Linda Van Eldik. (Mark Cornelison, Univ of Kentucky)

7 Oct. 2019. A study is underway of a new treatment approach for dementia that targets inflammation and microscopic bleeding in the brain that can accompany Alzheimer’s disease. The research at University of Kentucky in Lexington is funded by a five-year, $2.8 million grant from National Institute on Aging, part of National Institutes of Health.

A team led by Linda Van Eldik, director of the Sanders-Brown Center on Aging at UK, seeks to better understand the role of inflammation of neurons in the brain, found in people with Alzheimer’s disease as well as vascular cognitive impairment and dementia, or VCID, a related disorder. VCID is considered the second-most common cause of dementia after Alzheimer’s disease, and can occur at the same time.

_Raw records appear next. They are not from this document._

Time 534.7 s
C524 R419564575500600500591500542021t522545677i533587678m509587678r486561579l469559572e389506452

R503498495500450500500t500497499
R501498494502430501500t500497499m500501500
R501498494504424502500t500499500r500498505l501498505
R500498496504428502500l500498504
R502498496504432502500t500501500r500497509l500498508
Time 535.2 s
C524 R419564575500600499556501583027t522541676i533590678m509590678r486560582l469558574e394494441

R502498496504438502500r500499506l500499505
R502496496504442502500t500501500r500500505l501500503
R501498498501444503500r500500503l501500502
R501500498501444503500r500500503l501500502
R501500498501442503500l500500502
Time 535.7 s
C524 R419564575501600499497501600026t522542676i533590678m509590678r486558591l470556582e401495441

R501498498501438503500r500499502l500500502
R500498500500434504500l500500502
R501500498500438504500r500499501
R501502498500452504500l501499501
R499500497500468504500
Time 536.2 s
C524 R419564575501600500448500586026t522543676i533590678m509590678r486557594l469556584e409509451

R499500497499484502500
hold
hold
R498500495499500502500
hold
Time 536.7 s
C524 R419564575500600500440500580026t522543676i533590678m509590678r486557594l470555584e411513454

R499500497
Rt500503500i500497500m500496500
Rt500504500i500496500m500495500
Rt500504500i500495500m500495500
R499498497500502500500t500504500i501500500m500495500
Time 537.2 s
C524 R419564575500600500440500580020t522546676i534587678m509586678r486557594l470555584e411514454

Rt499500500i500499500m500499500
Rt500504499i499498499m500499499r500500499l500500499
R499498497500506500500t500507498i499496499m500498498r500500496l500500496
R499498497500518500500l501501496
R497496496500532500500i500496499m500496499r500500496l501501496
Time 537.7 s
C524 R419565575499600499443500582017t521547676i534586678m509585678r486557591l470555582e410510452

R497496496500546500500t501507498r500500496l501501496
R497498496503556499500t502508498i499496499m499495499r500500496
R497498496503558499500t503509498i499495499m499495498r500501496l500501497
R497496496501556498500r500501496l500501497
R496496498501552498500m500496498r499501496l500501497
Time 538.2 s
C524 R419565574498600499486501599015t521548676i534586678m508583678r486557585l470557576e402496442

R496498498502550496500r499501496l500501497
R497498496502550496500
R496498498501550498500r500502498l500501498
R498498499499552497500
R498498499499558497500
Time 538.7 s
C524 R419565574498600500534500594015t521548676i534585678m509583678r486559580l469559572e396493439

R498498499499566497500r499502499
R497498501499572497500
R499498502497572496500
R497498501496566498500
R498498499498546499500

“Alzheimer’s disease and VCID pathology are frequently found together in the brains of older people,” says Van Eldik in a university statement, “but little is known about how these two diseases interact and drive progression of dementia symptoms, though the evidence so far suggests it’s additive.”

Van Eldik and colleagues are testing the hypothesis that the inflammation of neurons found in people with Alzheimer’s disease and VCID result from signals from the protein p38alpha-MAPK. The researchers cite earlier studies showing evidence that p38alpha-MAPK is associated with early stages of Alzheimer’s disease, as well as chronic neuron inflammation and degeneration. And the group believes the presence of bleeding in the brain adds to the inflammation.

The study team is assessing a drug candidate developed recently at UK code-named MW150, in lab mice induced with brain bleeding similar to VCID. MW150 is a small-molecule or low molecular weight compound that can cross the blood-brain barrier, designed to limit p38alpha-MAPK proteins in the brain. The team is evaluating MW150 as a preventive treatment for VCID, including the minimum dose to prevent the condition, as well as a therapy for older mice already with VCID like that found in patients with Alzheimer’s disease. In addition, the researchers plan to document the drug’s mechanisms of action against p38alpha-MAPK.

Results from these preclinical tests are expected to supplement an early-stage clinical trial of a related compound code-named MW151. In February, UK received a two year, $1.4 award from National Institute on Aging for the clinical study of MW151’s safety and dosage levels.

“Given the urgency of the unmet medical need, particularly here in Kentucky where vascular disease is so prevalent,” adds Van Eldik, “a new treatment either as a stand-alone therapy or as part of a multi-drug cocktail is a critical tool to fight an illness that threatens to overwhelm patients and their families physically, emotionally and financially.”